With this job we were going to need a bit of help, although the river was not that deep it is muddy and not clear, too dangerous for us to go swimming. We called in Rodney Fox, who runs a diving center in Adelaide. Rodney Fox is well known as a diver, some twenty five years ago when he was diving in local waters he was attacked by a Great White Shark, Rodney had one of his legs bitten off at the knee, but he still goes diving he just as good as a normal diver .

The truck was full of water, it would not be safe to try lifting it up from the ferry, so we had to winch it along the muddy river bed, back to the road again .It was Rodney’s teams job to attach two chains to the front axle of the truck that was under the water in the middle of the river. The other end of the of the chains were attached to the end of our pulling winch which was on the back of our Mack 9000 ultra liner. We started to winch it in, surprising it was easy, it was floating under the water, but it did get hard when the truck was about fifteen feet from the roadway, but we got it out OK.

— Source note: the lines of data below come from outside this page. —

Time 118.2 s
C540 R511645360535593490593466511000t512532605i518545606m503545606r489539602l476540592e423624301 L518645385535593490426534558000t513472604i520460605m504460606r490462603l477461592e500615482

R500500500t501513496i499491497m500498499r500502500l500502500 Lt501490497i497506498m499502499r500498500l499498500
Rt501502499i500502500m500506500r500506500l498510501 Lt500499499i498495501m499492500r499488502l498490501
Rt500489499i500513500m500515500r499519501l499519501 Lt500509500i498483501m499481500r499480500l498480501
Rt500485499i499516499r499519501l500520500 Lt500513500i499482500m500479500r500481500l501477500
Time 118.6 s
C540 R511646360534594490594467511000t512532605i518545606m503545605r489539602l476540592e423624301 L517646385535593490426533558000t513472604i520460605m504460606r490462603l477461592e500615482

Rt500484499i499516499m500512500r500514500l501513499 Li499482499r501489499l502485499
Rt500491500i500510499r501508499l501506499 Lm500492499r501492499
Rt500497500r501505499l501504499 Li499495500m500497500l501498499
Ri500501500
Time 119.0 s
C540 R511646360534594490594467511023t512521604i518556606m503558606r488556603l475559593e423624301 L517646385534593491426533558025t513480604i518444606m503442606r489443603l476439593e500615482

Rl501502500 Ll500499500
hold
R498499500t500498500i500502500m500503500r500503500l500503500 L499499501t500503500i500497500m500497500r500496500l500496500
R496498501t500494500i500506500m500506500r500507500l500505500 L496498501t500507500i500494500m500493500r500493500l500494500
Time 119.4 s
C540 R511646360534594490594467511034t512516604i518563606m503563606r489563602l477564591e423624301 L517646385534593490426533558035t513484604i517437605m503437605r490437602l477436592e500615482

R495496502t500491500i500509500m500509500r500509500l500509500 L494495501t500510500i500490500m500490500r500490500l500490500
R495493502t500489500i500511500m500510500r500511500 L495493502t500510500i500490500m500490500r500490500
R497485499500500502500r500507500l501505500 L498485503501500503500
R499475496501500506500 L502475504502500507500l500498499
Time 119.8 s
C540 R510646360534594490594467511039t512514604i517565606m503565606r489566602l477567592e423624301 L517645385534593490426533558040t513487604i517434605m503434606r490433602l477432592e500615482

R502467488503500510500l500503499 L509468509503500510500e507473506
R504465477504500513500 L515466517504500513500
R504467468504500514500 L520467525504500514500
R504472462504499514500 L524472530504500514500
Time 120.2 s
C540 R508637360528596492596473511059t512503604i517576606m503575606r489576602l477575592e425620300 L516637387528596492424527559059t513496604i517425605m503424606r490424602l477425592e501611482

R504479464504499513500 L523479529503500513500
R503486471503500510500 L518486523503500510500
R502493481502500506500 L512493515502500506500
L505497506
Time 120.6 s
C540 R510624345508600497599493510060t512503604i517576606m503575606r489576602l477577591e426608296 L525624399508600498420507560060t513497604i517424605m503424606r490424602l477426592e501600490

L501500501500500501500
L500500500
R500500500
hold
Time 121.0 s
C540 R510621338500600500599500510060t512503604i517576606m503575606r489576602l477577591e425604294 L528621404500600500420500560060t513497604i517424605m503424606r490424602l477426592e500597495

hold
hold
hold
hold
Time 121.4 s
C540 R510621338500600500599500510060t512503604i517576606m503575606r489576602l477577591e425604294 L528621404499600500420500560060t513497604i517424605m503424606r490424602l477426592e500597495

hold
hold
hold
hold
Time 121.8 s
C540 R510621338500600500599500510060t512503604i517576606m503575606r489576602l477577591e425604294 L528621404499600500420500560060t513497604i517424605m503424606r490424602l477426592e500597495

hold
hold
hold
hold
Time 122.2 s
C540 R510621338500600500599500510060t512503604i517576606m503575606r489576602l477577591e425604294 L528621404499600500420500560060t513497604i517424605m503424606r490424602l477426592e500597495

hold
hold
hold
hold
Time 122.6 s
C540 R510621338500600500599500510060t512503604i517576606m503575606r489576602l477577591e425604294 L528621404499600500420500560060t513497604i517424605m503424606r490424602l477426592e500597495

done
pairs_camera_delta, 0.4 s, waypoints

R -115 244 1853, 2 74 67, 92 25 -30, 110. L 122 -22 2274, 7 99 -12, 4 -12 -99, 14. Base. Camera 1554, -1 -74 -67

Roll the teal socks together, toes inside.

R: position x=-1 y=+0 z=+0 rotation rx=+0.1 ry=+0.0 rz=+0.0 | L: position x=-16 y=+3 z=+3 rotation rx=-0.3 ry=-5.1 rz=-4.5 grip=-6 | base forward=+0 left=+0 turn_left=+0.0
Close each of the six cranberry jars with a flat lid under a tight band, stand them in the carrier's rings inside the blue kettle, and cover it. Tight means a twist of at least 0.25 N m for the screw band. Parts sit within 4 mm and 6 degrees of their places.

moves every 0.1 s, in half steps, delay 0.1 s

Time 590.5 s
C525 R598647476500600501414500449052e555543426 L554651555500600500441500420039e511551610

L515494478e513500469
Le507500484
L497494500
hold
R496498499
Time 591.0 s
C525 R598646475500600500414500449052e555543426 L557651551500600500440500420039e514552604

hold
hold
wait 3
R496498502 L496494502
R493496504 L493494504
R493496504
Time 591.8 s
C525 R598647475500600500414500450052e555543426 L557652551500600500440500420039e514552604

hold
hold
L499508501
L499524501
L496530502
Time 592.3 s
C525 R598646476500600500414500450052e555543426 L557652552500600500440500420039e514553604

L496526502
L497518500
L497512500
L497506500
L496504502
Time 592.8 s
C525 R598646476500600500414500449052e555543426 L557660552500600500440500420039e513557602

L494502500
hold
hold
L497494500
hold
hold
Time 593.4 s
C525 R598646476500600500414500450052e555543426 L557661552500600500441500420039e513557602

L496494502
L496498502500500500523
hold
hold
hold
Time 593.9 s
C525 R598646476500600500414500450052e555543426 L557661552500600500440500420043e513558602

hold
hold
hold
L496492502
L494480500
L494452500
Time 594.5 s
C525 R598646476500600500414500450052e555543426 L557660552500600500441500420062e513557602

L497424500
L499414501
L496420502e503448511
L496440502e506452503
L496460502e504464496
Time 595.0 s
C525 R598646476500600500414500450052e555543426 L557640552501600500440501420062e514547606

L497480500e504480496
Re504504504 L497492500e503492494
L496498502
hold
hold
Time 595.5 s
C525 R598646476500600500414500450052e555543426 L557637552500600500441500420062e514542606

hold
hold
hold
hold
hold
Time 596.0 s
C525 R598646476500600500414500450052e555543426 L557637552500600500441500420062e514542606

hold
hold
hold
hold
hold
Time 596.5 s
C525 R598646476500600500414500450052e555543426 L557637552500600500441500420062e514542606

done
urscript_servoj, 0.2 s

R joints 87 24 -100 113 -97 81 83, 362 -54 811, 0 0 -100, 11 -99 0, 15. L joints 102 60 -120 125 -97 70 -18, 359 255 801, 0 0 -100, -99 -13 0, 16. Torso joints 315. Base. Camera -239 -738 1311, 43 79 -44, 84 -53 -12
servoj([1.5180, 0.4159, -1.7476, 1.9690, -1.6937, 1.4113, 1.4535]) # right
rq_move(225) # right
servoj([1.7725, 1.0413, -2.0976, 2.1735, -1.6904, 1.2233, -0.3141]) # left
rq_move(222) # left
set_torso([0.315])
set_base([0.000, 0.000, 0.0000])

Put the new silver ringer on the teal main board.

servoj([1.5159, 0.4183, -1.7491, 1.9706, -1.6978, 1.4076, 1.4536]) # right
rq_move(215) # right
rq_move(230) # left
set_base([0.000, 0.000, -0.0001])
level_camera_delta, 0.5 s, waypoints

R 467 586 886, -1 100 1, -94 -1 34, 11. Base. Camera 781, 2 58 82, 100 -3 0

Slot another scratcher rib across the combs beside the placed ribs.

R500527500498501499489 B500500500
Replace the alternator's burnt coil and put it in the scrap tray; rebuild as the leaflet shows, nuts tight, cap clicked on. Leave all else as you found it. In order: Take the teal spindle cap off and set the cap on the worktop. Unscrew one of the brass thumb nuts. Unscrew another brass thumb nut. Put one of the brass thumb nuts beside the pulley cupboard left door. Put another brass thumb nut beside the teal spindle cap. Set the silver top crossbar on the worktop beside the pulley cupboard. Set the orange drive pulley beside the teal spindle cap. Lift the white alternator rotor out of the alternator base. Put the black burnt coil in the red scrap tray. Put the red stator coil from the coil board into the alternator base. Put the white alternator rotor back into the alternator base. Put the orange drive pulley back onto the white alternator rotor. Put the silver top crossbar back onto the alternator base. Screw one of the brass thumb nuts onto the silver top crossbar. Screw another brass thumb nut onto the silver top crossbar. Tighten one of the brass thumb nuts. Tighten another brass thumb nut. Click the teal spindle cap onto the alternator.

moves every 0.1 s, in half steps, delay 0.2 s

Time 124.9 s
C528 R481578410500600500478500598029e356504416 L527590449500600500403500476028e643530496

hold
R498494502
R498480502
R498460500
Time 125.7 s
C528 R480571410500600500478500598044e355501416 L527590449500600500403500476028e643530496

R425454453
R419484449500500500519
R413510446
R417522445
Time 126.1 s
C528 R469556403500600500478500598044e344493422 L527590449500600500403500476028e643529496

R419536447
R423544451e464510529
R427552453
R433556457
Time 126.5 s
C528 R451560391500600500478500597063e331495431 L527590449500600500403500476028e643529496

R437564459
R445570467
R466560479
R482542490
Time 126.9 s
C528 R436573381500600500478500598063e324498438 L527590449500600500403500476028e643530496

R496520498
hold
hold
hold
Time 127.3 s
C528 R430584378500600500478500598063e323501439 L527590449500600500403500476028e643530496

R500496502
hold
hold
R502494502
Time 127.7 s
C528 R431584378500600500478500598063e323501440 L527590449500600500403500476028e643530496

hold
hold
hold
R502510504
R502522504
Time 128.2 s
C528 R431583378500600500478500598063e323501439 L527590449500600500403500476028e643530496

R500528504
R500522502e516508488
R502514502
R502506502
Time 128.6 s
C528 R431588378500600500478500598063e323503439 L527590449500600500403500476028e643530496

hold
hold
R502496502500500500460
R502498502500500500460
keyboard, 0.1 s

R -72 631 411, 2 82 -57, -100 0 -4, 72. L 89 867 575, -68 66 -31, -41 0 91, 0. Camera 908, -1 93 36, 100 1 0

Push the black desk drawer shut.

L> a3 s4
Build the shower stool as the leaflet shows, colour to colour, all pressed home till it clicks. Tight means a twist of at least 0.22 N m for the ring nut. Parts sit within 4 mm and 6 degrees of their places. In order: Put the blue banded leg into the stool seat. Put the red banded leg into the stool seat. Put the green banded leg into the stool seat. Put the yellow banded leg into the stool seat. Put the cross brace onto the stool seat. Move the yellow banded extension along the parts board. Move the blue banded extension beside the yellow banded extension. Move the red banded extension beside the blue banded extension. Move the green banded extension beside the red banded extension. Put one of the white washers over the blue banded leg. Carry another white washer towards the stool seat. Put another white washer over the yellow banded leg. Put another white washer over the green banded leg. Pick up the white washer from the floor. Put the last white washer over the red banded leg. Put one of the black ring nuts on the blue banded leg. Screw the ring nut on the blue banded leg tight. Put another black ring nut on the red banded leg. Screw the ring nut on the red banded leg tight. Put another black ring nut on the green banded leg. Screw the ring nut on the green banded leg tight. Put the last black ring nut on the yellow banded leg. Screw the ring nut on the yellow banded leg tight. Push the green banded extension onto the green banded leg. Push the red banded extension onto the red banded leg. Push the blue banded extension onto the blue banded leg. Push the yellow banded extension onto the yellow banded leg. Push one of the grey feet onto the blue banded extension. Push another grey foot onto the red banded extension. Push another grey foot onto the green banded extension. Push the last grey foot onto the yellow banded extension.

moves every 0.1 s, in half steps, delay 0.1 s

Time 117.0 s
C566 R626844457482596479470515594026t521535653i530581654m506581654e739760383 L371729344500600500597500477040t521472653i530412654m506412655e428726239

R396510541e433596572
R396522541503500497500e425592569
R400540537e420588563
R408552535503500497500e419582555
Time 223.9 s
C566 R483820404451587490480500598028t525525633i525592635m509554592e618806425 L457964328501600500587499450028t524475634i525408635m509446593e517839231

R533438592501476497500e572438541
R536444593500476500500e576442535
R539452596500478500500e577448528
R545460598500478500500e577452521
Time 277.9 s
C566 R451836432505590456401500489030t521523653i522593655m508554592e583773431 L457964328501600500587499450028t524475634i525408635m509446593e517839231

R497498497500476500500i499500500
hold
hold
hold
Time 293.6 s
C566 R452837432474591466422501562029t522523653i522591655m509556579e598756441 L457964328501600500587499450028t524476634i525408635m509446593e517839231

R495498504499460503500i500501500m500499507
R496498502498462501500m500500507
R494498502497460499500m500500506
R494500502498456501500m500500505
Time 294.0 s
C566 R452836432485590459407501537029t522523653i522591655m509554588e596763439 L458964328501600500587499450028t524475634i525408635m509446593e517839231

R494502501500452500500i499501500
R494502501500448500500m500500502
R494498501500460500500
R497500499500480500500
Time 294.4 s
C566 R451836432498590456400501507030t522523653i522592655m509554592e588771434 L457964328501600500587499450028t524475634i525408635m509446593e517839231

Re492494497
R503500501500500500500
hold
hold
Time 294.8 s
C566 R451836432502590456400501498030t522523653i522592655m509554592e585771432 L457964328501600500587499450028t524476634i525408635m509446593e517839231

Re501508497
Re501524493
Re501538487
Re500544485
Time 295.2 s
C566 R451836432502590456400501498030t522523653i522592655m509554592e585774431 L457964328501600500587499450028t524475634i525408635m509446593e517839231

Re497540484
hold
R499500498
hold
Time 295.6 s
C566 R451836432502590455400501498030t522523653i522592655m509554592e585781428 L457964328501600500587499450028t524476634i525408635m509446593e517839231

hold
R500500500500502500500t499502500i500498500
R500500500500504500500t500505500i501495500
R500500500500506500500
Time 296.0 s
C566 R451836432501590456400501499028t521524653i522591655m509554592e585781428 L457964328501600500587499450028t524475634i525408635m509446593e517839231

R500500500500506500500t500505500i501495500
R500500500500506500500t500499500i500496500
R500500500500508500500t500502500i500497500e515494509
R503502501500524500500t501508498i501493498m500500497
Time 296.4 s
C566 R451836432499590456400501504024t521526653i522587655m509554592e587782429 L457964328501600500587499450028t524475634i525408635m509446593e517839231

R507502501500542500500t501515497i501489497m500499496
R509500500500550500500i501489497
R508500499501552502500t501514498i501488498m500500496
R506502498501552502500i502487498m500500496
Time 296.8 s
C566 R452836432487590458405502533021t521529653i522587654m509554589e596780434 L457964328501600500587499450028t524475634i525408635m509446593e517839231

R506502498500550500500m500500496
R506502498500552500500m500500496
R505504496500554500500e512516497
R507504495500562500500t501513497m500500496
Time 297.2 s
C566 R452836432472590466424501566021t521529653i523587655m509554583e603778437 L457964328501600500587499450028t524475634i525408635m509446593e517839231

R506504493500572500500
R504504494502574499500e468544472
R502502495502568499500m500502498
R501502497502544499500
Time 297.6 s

Now that truck is back on the road doing the same work for the same driver, but I bet he makes sure that the park brake is on when he goes on the ferry.


Rodney Fox has done a number of Jobs for us under water, including a concrete mixer in the man made lake at West lakes, lots of stolen cars dump at the same place, as well as a number of cars in the Torrens River that runs through the heart of Adelaide. Rodney also works on major moves and TV shows.


After doing work for a number of rental car companies over many years, I know why they like their customers to pay by credit card . You would be surprised how rough people treat the cars, one car I had go and get was a little Volkswagen Golf it was at Coober Pedy, that is in the outback of South Australia some five hundred and fifty miles from Adelaide. Normally if you want to drive a long way in Australia you have to rent a bigger sedan like an Australia Ford Falcon or a Holden Commodore, this customer, a German tourist told the Rental car company he was only driving around Sydney . Not only was he seventeen hundred miles from Sydney, he had been up to Darwin and was on his way back, that’s a round trip of five thousand miles . He had hit a Kangaroo and the little car was a right off, he had been really moving when he hit the Kangaroo . Up in the northern part of Australia there is no open road speed limit, you can legally drive as fast as you want, (so long as you are driving within the capability of your vehicle and yourself).

Some years ago the Northern Territory government held a Cannon Ball Run race from the city of Darwin, down to Alice Springs (a distance of one thousand miles) sadly two Japanese drivers were killed, and all the bad publicity stopped them doing it again . The two Japanese drivers, driving an F40 Ferrari were racing too fast, in an area they were not familiar with, they paid the price but they also spoiled it for everyone else.


Well that’s it from me for now, if you liked my stories let me know and I might put some more down on paper for you.